Russia case chaos
THE head of UK Sport expressed ‘surprise’ and ‘disappointment’ last night after 28 Russians banned by the International Olympic Committee over the country’s state-sponsored doping scandal managed to get their decisions reversed.
Liz Nicholl, the organisation’s chief executive, said the IOC had acted correctly in imposing ‘the highest possible sanctions’ on Russian competitors.
But in a decision which represents a major blow to the IOC’s approach to Russia’s statesponsored doping regime, the Court of Arbitration for Sport’s verdicts reflected the difficulty of converting evidence of Russian cheating into clear-cut individual doping cases.
The CAS verdicts, which saw a further 11 Russians have their punishments watered down, were confused. Some athletes in the same events were cleared while fellow competitors were found to be ‘sufficiently guilty.’
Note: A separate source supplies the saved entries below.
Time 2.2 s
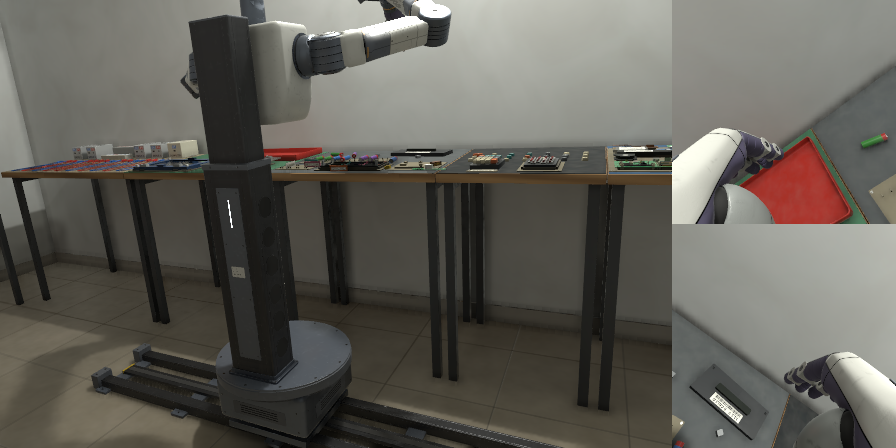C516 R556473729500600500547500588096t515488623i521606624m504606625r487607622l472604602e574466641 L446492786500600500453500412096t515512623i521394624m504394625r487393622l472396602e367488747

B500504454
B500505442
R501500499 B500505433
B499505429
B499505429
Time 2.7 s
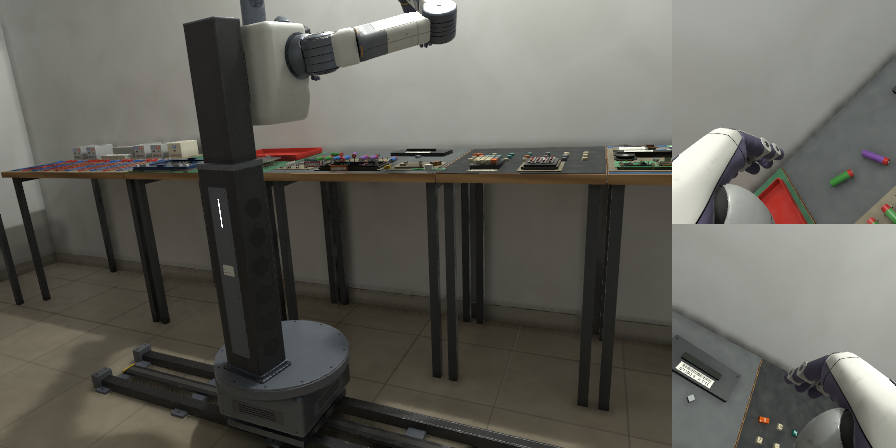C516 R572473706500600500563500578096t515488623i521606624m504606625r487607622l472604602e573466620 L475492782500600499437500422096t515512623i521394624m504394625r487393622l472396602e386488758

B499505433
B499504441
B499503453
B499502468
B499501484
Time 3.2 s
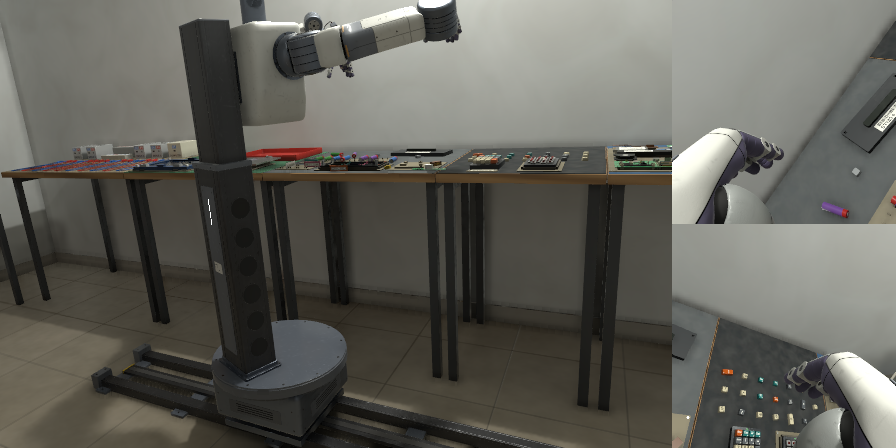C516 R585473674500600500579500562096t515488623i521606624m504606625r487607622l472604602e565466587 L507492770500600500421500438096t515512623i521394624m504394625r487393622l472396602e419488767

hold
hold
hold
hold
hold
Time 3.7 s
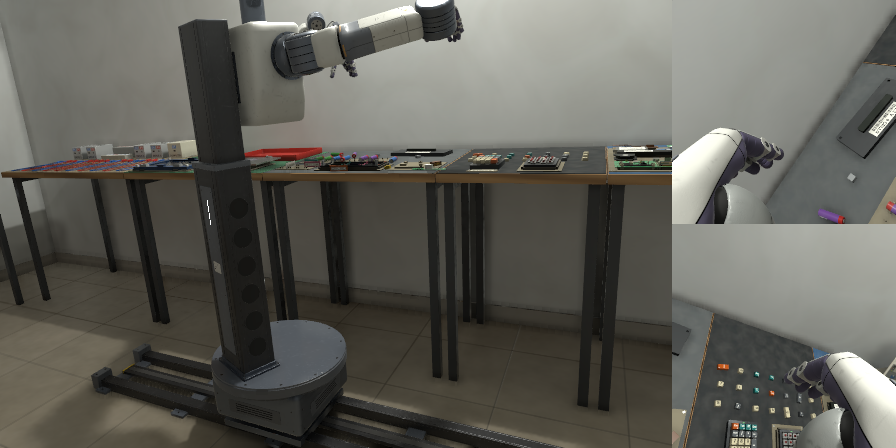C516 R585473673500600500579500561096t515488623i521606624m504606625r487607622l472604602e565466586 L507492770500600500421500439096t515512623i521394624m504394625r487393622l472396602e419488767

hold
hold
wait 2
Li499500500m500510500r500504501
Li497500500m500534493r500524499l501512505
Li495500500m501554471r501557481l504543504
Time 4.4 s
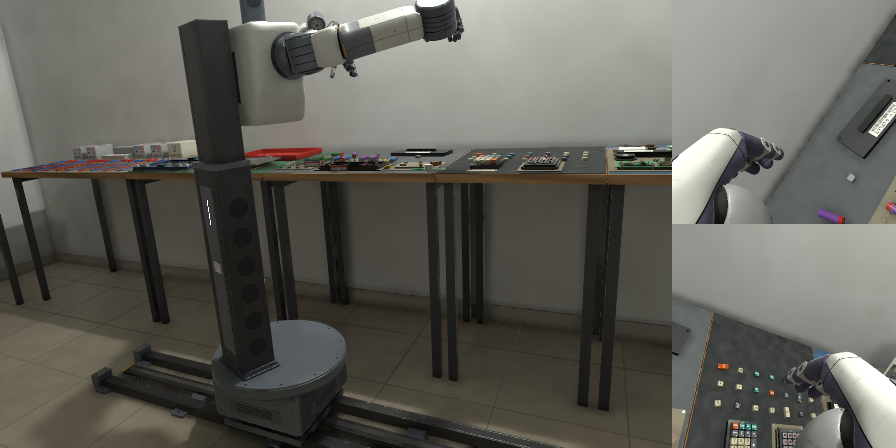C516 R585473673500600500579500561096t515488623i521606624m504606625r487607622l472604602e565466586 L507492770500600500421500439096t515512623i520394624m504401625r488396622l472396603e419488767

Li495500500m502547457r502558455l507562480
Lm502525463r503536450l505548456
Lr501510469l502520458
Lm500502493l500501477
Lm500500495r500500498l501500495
The verdicts will certainly be seized upon by the Russian state as evidence of how the bans, and Professor Richard McLaren’s investigation which prompted them, were part of a western conspiracy.
The IOC was slow to act against Russia, falling short of the blanket ban of athletes at the 2016 Rio de Janeiro Olympics which the International Paralympic Committee adopted for its own Games in Brazil. The wisdom of imposing individual bans always did look questionable.
Among those now cleared of cheating at Sochi 2014 are men’s Olympic skeleton champion Aleksander Tretiakov and current women’s European and World Cup skeleton champion Elena Nikitina.